On September 13, 2013, Manitoba joined Quebec, British Columbia and Alberta by enacting provincial private sector privacy legislation.
Once it comes into force, Manitoba’s Personal Information Protection and Identity Theft Prevention Act (PIPITPA) will govern the collection, use and disclosure of personal information, including that of employees, by organizations in the private sector.
The Manitoba legislation has been modelled closely after the Personal Information Protection Act (“PIPA”) in Alberta; however, meaningful differences exist. The most significant differences are summarized below.

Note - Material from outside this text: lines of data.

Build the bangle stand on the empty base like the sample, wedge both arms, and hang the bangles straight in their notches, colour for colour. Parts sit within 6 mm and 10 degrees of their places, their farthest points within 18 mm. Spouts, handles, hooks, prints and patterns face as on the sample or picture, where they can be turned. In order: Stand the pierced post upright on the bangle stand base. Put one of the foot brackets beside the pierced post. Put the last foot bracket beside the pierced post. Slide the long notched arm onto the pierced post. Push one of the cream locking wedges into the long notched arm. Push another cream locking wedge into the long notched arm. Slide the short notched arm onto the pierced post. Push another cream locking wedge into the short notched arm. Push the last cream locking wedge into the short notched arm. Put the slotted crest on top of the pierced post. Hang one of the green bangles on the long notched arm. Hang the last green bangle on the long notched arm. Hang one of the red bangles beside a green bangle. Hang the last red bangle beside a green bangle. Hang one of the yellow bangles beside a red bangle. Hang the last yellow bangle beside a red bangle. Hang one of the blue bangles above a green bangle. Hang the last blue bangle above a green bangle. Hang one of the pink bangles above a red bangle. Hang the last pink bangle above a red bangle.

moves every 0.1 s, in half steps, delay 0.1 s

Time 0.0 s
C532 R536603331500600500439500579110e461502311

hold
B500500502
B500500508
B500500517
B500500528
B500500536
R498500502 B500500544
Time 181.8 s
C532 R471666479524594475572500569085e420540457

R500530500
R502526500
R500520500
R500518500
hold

- Breach notification – PIPITPA includes a broad breach notification obligation that requires an organization to notify an individual if personal information about the individual in its custody or under its control is stolen, lost or accessed in an authorized manner, unless it is not reasonably possible for the personal information to be used unlawfully. Unlike in Alberta, there is no “real risk of significant harm” test or a requirement to notify the privacy commissioner (who then makes a decision on whether notice to individuals needs to be given).
- Private right of action for privacy breaches – PIPITPA creates a broad private right of action that will enable an individual to claim damages arising from an organization’s failure to protect personal information in its custody or under its control or provide a required notice of a data breach. Unlike under PIPA, the private right of action is not conditional upon a finding by a privacy commissioner (or ombudsman) that the organization failed to comply with the legislation. This, together with the broad and ambiguous legal language that can trigger a claim, is likely to encourage the commencement of privacy breach class actions in Manitoba.

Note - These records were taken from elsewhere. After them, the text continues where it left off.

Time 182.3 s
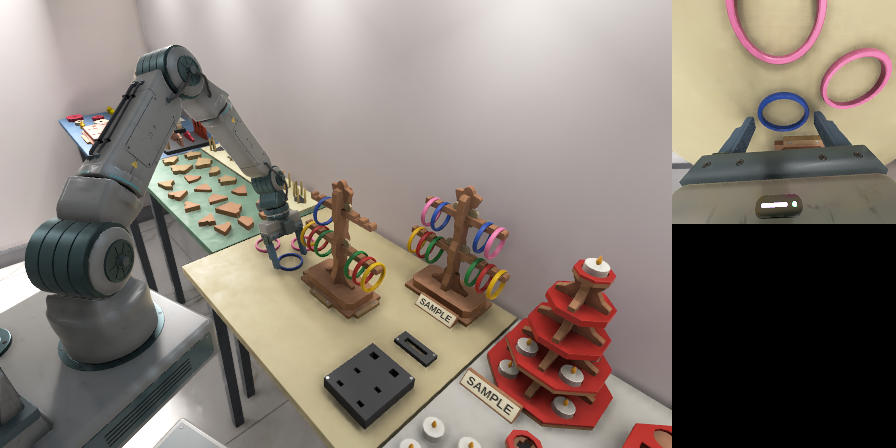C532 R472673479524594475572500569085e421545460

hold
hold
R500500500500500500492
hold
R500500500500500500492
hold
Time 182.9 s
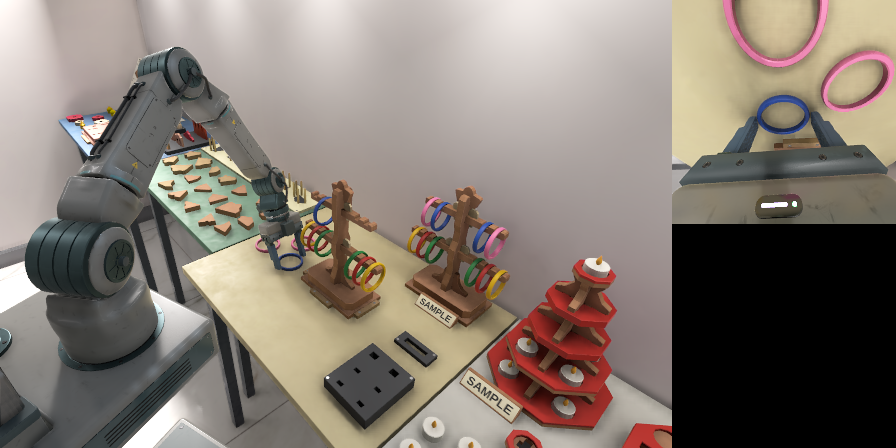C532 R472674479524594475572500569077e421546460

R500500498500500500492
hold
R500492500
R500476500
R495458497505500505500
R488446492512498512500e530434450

- No complaint process – There remains uncertainty as to how PIPITPA will be enforced as there is no formal complaint or review process, nor does PIPITPA provide for the regulation making authority to implement one. The legislation does, however, include offences for (among other things) wilfully collecting, using or disclosing personal information in contravention of the legislation. As in PIPA, the offences are subject to fines of up to $100,000.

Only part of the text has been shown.